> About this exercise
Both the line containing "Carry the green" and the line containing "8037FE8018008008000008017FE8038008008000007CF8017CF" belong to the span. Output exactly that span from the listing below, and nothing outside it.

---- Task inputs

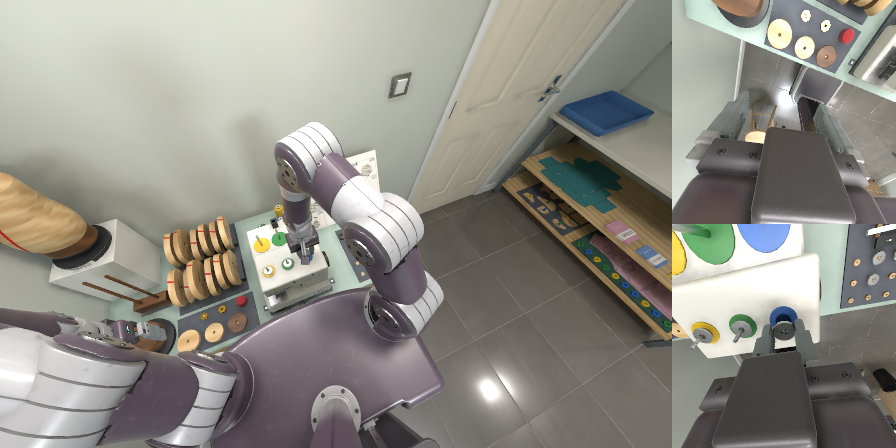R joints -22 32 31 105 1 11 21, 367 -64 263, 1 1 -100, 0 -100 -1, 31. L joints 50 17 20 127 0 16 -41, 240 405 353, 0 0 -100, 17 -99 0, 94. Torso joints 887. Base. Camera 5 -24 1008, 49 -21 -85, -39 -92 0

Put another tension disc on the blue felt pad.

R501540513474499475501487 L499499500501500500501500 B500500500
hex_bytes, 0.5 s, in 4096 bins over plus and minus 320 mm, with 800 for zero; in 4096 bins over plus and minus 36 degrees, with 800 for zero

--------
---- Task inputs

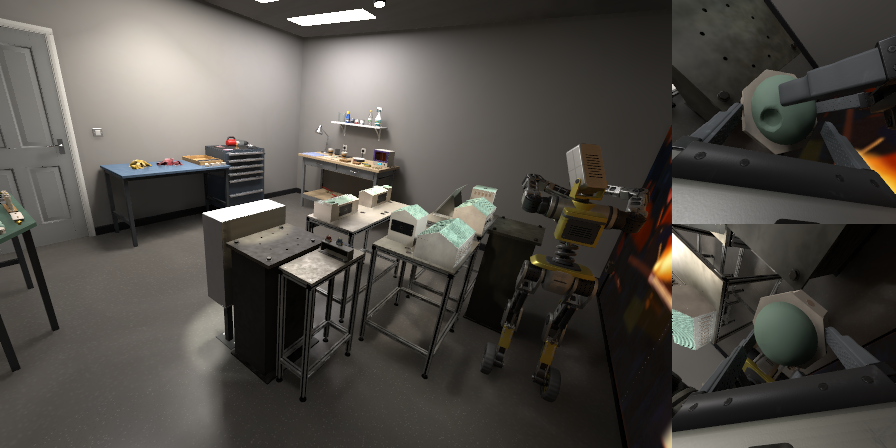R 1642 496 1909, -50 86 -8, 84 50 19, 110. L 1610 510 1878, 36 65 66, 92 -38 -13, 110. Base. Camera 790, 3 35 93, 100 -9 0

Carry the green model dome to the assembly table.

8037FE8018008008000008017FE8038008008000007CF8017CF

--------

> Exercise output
Carry the green model dome to the assembly table.

8037FE8018008008000008017FE8038008008000007CF8017CF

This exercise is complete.